I enjoyed working with my vestibular therapist over the following 10 weeks. I had four sessions with her. There is no way for me to know whether or not the VOR and balance exercises I was doing during the day were helping since I have no way to determine if I would have ended up in the same place without the exercises. I did feel that I had plateaued after just a couple of weeks since I couldn’t detect any meaningful improvement in the degree of lag I continued to experience. My symptoms with head movement were considerably less severe than they were at the onset of my VOR deficit, but they were still noticeable. As an automatic reflex, the VOR is not something we are aware of in our day-to-day lives. It’s something that only becomes noticeable when it is missing or defective. It’s also a reflex that when it’s off by just a tiny degree, it is still noticeable. After a month of therapy and treatment I became a little discouraged, since I was expecting to be completely asymptomatic, but I could still tell I had a VOR issue even though it had no impact on my quality of life. After reaching out to speak with experts in the field, I realized that my expectations were too high. I learned that almost nobody regains 100% and becomes totally asymptomatic. What happens is that people with a single compromised VOR usually adapt to the condition to such an extent that any residual symptoms are so insignificant they have absolutely no effect on one’s quality of life. I had reached that state within several weeks.

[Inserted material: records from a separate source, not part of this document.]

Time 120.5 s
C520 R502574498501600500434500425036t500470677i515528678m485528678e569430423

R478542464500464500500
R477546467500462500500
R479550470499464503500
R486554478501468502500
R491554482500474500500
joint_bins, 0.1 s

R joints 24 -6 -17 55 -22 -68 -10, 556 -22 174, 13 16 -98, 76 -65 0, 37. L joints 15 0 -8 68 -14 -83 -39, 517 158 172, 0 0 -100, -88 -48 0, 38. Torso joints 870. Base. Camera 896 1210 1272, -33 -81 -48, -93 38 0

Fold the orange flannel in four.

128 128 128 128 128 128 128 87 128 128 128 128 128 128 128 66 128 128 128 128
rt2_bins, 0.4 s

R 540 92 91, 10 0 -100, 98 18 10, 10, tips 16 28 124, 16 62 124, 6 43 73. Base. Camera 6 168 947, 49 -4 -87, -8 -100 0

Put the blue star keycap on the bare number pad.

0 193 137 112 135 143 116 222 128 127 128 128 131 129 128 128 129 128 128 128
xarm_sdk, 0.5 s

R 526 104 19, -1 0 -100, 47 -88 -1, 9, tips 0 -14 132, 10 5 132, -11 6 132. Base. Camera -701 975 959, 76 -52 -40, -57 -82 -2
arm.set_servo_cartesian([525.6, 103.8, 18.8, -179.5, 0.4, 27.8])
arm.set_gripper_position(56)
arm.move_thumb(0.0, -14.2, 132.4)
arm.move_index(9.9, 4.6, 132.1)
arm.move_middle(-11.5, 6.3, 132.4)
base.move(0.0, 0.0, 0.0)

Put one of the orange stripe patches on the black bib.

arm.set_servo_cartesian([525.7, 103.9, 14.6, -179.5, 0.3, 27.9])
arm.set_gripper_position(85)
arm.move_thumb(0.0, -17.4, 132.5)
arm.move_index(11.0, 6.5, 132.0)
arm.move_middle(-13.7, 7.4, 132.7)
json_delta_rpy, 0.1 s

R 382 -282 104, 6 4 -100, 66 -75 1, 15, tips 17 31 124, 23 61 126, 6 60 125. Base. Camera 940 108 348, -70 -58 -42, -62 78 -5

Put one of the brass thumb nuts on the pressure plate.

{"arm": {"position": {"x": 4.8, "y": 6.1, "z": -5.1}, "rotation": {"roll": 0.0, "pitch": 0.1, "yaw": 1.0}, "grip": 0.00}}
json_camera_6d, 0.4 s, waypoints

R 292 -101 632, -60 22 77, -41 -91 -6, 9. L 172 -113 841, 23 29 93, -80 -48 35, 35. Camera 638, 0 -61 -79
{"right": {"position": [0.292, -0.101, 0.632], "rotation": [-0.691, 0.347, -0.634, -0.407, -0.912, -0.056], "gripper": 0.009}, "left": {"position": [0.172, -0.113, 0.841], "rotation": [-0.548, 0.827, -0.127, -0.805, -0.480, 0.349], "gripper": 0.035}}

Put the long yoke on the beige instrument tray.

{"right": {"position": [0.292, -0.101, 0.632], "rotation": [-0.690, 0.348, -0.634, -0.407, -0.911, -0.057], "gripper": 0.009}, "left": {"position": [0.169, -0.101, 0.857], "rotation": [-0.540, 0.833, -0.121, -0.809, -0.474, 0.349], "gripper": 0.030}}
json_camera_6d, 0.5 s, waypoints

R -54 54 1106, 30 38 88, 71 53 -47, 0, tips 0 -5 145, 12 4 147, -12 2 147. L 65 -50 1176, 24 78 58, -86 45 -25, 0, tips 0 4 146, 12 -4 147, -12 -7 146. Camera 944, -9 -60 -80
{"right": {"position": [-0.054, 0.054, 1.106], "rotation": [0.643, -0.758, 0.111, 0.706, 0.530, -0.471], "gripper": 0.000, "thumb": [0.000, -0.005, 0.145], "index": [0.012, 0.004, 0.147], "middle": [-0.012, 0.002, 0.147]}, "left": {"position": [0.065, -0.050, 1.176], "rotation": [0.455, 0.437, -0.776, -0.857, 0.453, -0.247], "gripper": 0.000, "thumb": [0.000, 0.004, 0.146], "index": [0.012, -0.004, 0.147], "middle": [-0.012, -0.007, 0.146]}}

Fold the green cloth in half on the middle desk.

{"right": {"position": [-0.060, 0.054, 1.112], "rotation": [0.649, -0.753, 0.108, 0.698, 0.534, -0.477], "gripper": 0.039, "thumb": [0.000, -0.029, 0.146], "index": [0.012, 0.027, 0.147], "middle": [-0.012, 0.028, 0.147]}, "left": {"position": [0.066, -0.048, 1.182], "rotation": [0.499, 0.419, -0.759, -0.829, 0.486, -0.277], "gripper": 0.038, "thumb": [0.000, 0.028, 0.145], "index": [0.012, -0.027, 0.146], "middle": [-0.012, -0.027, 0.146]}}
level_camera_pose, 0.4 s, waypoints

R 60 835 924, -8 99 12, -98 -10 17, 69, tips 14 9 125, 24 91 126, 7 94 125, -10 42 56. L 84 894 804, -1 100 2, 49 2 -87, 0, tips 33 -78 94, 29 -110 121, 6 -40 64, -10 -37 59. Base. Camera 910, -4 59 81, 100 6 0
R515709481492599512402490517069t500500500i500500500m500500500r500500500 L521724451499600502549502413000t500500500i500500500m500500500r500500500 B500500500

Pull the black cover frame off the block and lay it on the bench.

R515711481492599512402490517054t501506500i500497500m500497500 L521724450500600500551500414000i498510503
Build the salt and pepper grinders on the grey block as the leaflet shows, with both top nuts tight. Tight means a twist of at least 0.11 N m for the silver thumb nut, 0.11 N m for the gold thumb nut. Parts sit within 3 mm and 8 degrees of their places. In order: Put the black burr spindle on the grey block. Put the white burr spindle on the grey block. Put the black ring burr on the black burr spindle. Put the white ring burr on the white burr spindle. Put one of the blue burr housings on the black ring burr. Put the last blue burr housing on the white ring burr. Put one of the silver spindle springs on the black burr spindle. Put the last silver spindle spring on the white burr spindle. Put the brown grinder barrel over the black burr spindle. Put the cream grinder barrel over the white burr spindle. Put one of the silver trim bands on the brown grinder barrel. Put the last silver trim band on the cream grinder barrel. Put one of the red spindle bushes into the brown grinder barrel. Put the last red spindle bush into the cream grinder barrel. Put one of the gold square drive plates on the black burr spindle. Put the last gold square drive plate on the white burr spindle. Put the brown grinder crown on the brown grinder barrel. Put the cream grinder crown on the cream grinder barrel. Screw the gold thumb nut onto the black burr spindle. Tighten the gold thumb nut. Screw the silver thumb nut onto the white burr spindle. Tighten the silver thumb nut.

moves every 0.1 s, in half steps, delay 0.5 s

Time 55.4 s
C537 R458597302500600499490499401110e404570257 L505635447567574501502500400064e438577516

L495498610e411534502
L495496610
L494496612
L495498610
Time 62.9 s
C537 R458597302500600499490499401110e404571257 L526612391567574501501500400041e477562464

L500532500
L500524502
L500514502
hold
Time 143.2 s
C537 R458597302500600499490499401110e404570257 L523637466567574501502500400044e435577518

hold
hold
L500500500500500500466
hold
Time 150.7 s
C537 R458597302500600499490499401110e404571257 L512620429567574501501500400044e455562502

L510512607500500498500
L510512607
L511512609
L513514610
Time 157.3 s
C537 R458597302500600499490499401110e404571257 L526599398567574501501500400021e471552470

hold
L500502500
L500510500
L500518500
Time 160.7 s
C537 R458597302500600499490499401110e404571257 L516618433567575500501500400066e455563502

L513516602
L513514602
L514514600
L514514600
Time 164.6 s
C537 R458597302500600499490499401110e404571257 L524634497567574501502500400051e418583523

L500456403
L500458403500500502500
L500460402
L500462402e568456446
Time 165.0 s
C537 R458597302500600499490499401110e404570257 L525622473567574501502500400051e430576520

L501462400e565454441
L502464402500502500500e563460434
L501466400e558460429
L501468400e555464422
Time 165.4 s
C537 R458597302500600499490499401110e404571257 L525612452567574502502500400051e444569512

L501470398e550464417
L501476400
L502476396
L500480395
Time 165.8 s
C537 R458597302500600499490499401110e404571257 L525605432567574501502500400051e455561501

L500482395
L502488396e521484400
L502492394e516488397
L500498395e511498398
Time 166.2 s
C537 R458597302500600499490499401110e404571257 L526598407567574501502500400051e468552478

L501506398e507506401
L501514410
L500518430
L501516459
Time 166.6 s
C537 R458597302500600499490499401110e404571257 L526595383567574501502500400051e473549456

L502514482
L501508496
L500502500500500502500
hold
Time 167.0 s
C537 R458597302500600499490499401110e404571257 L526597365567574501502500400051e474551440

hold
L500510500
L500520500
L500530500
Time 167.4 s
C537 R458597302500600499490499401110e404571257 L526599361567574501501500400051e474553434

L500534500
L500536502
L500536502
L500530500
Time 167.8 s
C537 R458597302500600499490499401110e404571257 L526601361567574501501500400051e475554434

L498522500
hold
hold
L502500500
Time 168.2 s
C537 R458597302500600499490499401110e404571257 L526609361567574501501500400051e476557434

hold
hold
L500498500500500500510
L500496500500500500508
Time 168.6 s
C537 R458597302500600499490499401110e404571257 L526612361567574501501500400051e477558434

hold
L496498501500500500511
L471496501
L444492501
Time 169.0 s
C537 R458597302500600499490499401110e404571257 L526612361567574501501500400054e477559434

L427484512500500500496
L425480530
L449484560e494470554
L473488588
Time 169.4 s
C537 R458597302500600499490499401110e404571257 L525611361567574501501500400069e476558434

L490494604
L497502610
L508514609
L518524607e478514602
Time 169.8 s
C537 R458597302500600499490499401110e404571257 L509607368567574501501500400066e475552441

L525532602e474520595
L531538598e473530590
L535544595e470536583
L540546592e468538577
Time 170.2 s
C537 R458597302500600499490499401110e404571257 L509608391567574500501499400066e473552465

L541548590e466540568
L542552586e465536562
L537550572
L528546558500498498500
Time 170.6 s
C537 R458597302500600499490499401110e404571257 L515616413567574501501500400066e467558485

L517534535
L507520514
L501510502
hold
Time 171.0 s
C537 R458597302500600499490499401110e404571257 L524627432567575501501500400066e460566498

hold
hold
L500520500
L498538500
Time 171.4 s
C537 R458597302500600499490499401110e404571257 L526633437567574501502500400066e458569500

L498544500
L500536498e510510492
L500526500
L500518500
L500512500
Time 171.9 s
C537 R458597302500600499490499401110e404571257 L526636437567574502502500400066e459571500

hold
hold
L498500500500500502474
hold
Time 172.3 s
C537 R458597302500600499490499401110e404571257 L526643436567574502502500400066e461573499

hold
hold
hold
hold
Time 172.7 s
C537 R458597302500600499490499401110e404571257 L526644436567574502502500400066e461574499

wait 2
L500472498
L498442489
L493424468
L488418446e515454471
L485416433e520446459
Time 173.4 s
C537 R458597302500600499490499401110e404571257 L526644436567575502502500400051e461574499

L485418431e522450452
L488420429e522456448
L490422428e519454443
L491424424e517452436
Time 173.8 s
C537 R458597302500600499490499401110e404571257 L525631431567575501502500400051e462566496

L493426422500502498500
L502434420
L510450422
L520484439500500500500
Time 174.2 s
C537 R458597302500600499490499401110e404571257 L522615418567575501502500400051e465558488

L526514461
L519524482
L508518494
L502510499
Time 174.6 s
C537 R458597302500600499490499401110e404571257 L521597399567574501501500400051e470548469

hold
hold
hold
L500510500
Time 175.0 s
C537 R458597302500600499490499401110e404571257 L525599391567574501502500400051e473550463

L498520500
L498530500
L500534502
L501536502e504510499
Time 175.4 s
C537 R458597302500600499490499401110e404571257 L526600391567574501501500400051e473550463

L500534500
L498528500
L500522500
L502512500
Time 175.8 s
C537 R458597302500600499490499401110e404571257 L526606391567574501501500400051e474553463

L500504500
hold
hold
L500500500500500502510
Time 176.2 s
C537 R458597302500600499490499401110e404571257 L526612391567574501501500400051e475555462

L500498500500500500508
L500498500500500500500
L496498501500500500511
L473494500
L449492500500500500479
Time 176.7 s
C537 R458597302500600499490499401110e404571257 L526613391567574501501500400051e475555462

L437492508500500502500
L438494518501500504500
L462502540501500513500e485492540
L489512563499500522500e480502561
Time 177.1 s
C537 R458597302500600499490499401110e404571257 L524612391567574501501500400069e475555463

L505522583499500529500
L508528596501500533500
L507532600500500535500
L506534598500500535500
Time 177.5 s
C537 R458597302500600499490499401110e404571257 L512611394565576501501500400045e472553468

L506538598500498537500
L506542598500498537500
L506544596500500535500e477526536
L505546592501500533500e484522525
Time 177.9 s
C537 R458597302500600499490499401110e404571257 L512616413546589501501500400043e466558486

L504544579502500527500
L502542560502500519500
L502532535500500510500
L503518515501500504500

It’s been five months since my diagnosis and for the most part my life is totally back to normal. I can still tell I have a VOR deficit during the day since the most frequent reminder is simple walking. I learned through my research into the VOR that as we walk our heel strikes cause our eyes to vibrate slightly in our head. The VOR stabilizes the image we see on our retinas. Without the VOR it is like seeing things through the lens of a video camera lacking adequate image stabilization. I can still sense some slight vibration in my vision as I walk. It doesn’t bother me anymore since, for example, I can easily read street signs when I drive on bumpy roads. I’m an active cyclist, riding 30 or more miles at a time, and I have no problems with any aspect of my cycling. So, I can tell I have this deficit; it just doesn’t effect how I live my life.

Perhaps the best suggestion I heard over the last several weeks was that I shouldn’t be complacent with respect to continuing to work on balance techniques. I’m just shy of 60 years old, so maintaining balance, even under less than ideal conditions, is not challenging for me now. The issue however, is since this deficit is generally permanent, how will my VOR deficit influence my balance when I’m 80 years old, when a fall will be much more serious? That is something I’ll need to keep in mind.

I accept that this is simply one man’s experience with the onset of vestibular neuritis leading to a unilateral VOR deficit. I have no idea to what extent my experience is similar to other people who have received the same diagnosis. I wrote this because when I was first diagnosed, it would have been comforting to read something like this. I would have wanted to hear from someone who experienced what I was going through and who could provide some sense of what my recovery trajectory may look like. By memorializing my experience, it is my hope that this account is helpful to other people in the future.

Acknowledgements

I gratefully thank each of the following healthcare professionals, vestibular researchers, and therapists who helped me throughout my diagnosis, treatment, and recovery. I am fortunate to have had access to these exceptional people: Joshua Baron, DO; Matthew Miller, MD; Jason Bloom, MD; Michael Ruckenstein, MD; Sherrie Davis, AuD; Helena Esmonde, DPT; Lisa Kallenbach, MD; Susan Whitney, PhD; Michael Schubert, PhD. Most importantly, I thank my family and friends for their extraordinary love and support.